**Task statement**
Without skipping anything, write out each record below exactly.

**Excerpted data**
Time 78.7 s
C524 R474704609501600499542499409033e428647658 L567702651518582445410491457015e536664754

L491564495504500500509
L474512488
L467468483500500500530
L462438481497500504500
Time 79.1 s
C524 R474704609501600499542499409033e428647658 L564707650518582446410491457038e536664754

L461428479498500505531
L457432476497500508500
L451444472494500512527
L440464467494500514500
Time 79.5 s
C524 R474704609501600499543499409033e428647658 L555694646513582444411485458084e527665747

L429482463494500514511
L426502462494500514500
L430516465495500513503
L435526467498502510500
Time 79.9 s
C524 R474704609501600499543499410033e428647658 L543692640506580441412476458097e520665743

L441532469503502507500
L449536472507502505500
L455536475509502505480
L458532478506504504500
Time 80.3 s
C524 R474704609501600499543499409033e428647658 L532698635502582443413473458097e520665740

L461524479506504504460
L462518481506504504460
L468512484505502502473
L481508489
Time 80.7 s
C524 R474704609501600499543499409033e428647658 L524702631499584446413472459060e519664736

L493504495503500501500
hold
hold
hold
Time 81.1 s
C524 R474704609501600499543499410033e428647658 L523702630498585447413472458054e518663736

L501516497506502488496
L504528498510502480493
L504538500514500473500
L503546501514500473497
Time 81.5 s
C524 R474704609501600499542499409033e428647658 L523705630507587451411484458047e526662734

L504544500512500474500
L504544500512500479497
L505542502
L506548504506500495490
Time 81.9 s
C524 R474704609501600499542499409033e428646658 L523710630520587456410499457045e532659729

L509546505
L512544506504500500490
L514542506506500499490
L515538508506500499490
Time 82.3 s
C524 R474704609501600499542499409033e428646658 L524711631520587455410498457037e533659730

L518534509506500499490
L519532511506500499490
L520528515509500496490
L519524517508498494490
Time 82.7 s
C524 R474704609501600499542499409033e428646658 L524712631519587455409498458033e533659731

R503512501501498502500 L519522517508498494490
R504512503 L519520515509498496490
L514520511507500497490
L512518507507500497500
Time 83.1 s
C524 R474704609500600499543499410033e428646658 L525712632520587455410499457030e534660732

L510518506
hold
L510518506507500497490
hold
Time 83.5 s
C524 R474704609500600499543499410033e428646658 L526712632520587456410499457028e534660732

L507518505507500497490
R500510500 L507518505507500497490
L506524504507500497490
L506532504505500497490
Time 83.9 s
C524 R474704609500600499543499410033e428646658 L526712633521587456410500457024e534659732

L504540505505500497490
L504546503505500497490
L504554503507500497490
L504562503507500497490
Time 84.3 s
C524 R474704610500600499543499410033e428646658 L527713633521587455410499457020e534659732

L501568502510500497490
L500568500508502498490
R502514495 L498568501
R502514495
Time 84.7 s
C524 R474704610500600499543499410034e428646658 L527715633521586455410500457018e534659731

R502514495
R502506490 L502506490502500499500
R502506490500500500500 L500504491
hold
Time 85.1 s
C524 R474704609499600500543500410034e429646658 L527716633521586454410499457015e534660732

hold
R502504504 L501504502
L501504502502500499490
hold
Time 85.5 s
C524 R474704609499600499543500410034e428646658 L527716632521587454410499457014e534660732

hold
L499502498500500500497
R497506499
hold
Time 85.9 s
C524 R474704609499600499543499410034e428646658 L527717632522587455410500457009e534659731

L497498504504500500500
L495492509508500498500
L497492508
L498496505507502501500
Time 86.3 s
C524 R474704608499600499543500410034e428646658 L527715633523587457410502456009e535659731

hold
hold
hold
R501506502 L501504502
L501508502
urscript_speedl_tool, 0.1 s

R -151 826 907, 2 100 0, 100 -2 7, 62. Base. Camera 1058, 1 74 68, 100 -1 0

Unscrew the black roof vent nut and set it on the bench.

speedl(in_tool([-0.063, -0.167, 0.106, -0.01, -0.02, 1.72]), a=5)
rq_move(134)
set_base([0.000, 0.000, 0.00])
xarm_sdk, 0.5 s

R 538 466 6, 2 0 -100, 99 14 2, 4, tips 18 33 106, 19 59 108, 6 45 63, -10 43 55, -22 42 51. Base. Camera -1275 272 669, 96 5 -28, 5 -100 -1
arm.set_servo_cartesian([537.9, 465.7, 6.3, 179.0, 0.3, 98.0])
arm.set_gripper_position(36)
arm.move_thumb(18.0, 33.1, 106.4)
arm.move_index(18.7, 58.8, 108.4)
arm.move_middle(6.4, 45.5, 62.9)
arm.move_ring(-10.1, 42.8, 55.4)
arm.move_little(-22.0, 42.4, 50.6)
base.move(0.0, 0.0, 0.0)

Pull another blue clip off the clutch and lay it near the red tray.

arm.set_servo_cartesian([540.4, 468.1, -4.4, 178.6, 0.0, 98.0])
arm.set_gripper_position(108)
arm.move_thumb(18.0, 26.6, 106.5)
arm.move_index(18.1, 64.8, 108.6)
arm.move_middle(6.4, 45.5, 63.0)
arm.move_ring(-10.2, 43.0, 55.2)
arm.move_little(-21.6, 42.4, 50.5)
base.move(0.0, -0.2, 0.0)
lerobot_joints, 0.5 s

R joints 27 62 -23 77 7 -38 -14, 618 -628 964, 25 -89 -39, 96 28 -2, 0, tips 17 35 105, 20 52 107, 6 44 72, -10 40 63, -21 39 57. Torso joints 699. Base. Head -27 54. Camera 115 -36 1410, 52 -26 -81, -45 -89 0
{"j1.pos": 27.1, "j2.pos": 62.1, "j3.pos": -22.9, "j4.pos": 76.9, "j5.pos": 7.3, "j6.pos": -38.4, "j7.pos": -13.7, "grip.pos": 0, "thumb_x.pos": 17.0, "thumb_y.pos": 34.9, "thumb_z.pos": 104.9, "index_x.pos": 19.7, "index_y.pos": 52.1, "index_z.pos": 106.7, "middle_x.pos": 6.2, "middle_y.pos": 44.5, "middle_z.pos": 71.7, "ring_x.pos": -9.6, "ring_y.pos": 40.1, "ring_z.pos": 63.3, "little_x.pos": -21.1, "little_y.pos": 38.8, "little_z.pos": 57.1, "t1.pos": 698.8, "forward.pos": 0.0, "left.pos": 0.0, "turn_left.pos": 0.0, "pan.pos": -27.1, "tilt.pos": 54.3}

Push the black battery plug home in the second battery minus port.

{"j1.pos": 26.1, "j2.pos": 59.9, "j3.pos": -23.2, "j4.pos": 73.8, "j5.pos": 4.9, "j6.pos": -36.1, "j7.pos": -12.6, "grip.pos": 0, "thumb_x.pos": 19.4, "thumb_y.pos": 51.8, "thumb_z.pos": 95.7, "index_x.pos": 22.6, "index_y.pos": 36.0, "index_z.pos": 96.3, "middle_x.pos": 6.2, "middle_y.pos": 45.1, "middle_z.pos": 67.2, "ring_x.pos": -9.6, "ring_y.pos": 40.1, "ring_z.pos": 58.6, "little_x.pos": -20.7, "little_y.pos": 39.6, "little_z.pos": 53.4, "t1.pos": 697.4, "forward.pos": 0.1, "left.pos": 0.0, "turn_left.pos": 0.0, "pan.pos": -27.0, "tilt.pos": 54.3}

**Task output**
Time 78.7 s
C524 R474704609501600499542499409033e428647658 L567702651518582445410491457015e536664754

L491564495504500500509
L474512488
L467468483500500500530
L462438481497500504500
Time 79.1 s
C524 R474704609501600499542499409033e428647658 L564707650518582446410491457038e536664754

L461428479498500505531
L457432476497500508500
L451444472494500512527
L440464467494500514500
Time 79.5 s
C524 R474704609501600499543499409033e428647658 L555694646513582444411485458084e527665747

L429482463494500514511
L426502462494500514500
L430516465495500513503
L435526467498502510500
Time 79.9 s
C524 R474704609501600499543499410033e428647658 L543692640506580441412476458097e520665743

L441532469503502507500
L449536472507502505500
L455536475509502505480
L458532478506504504500
Time 80.3 s
C524 R474704609501600499543499409033e428647658 L532698635502582443413473458097e520665740

L461524479506504504460
L462518481506504504460
L468512484505502502473
L481508489
Time 80.7 s
C524 R474704609501600499543499409033e428647658 L524702631499584446413472459060e519664736

L493504495503500501500
hold
hold
hold
Time 81.1 s
C524 R474704609501600499543499410033e428647658 L523702630498585447413472458054e518663736

L501516497506502488496
L504528498510502480493
L504538500514500473500
L503546501514500473497
Time 81.5 s
C524 R474704609501600499542499409033e428647658 L523705630507587451411484458047e526662734

L504544500512500474500
L504544500512500479497
L505542502
L506548504506500495490
Time 81.9 s
C524 R474704609501600499542499409033e428646658 L523710630520587456410499457045e532659729

L509546505
L512544506504500500490
L514542506506500499490
L515538508506500499490
Time 82.3 s
C524 R474704609501600499542499409033e428646658 L524711631520587455410498457037e533659730

L518534509506500499490
L519532511506500499490
L520528515509500496490
L519524517508498494490
Time 82.7 s
C524 R474704609501600499542499409033e428646658 L524712631519587455409498458033e533659731

R503512501501498502500 L519522517508498494490
R504512503 L519520515509498496490
L514520511507500497490
L512518507507500497500
Time 83.1 s
C524 R474704609500600499543499410033e428646658 L525712632520587455410499457030e534660732

L510518506
hold
L510518506507500497490
hold
Time 83.5 s
C524 R474704609500600499543499410033e428646658 L526712632520587456410499457028e534660732

L507518505507500497490
R500510500 L507518505507500497490
L506524504507500497490
L506532504505500497490
Time 83.9 s
C524 R474704609500600499543499410033e428646658 L526712633521587456410500457024e534659732

L504540505505500497490
L504546503505500497490
L504554503507500497490
L504562503507500497490
Time 84.3 s
C524 R474704610500600499543499410033e428646658 L527713633521587455410499457020e534659732

L501568502510500497490
L500568500508502498490
R502514495 L498568501
R502514495
Time 84.7 s
C524 R474704610500600499543499410034e428646658 L527715633521586455410500457018e534659731

R502514495
R502506490 L502506490502500499500
R502506490500500500500 L500504491
hold
Time 85.1 s
C524 R474704609499600500543500410034e429646658 L527716633521586454410499457015e534660732

hold
R502504504 L501504502
L501504502502500499490
hold
Time 85.5 s
C524 R474704609499600499543500410034e428646658 L527716632521587454410499457014e534660732

hold
L499502498500500500497
R497506499
hold
Time 85.9 s
C524 R474704609499600499543499410034e428646658 L527717632522587455410500457009e534659731

L497498504504500500500
L495492509508500498500
L497492508
L498496505507502501500
Time 86.3 s
C524 R474704608499600499543500410034e428646658 L527715633523587457410502456009e535659731

hold
hold
hold
R501506502 L501504502
L501508502
urscript_speedl_tool, 0.1 s

R -151 826 907, 2 100 0, 100 -2 7, 62. Base. Camera 1058, 1 74 68, 100 -1 0

Unscrew the black roof vent nut and set it on the bench.

speedl(in_tool([-0.063, -0.167, 0.106, -0.01, -0.02, 1.72]), a=5)
rq_move(134)
set_base([0.000, 0.000, 0.00])
xarm_sdk, 0.5 s

R 538 466 6, 2 0 -100, 99 14 2, 4, tips 18 33 106, 19 59 108, 6 45 63, -10 43 55, -22 42 51. Base. Camera -1275 272 669, 96 5 -28, 5 -100 -1
arm.set_servo_cartesian([537.9, 465.7, 6.3, 179.0, 0.3, 98.0])
arm.set_gripper_position(36)
arm.move_thumb(18.0, 33.1, 106.4)
arm.move_index(18.7, 58.8, 108.4)
arm.move_middle(6.4, 45.5, 62.9)
arm.move_ring(-10.1, 42.8, 55.4)
arm.move_little(-22.0, 42.4, 50.6)
base.move(0.0, 0.0, 0.0)

Pull another blue clip off the clutch and lay it near the red tray.

arm.set_servo_cartesian([540.4, 468.1, -4.4, 178.6, 0.0, 98.0])
arm.set_gripper_position(108)
arm.move_thumb(18.0, 26.6, 106.5)
arm.move_index(18.1, 64.8, 108.6)
arm.move_middle(6.4, 45.5, 63.0)
arm.move_ring(-10.2, 43.0, 55.2)
arm.move_little(-21.6, 42.4, 50.5)
base.move(0.0, -0.2, 0.0)
lerobot_joints, 0.5 s

R joints 27 62 -23 77 7 -38 -14, 618 -628 964, 25 -89 -39, 96 28 -2, 0, tips 17 35 105, 20 52 107, 6 44 72, -10 40 63, -21 39 57. Torso joints 699. Base. Head -27 54. Camera 115 -36 1410, 52 -26 -81, -45 -89 0
{"j1.pos": 27.1, "j2.pos": 62.1, "j3.pos": -22.9, "j4.pos": 76.9, "j5.pos": 7.3, "j6.pos": -38.4, "j7.pos": -13.7, "grip.pos": 0, "thumb_x.pos": 17.0, "thumb_y.pos": 34.9, "thumb_z.pos": 104.9, "index_x.pos": 19.7, "index_y.pos": 52.1, "index_z.pos": 106.7, "middle_x.pos": 6.2, "middle_y.pos": 44.5, "middle_z.pos": 71.7, "ring_x.pos": -9.6, "ring_y.pos": 40.1, "ring_z.pos": 63.3, "little_x.pos": -21.1, "little_y.pos": 38.8, "little_z.pos": 57.1, "t1.pos": 698.8, "forward.pos": 0.0, "left.pos": 0.0, "turn_left.pos": 0.0, "pan.pos": -27.1, "tilt.pos": 54.3}

Push the black battery plug home in the second battery minus port.

{"j1.pos": 26.1, "j2.pos": 59.9, "j3.pos": -23.2, "j4.pos": 73.8, "j5.pos": 4.9, "j6.pos": -36.1, "j7.pos": -12.6, "grip.pos": 0, "thumb_x.pos": 19.4, "thumb_y.pos": 51.8, "thumb_z.pos": 95.7, "index_x.pos": 22.6, "index_y.pos": 36.0, "index_z.pos": 96.3, "middle_x.pos": 6.2, "middle_y.pos": 45.1, "middle_z.pos": 67.2, "ring_x.pos": -9.6, "ring_y.pos": 40.1, "ring_z.pos": 58.6, "little_x.pos": -20.7, "little_y.pos": 39.6, "little_z.pos": 53.4, "t1.pos": 697.4, "forward.pos": 0.1, "left.pos": 0.0, "turn_left.pos": 0.0, "pan.pos": -27.0, "tilt.pos": 54.3}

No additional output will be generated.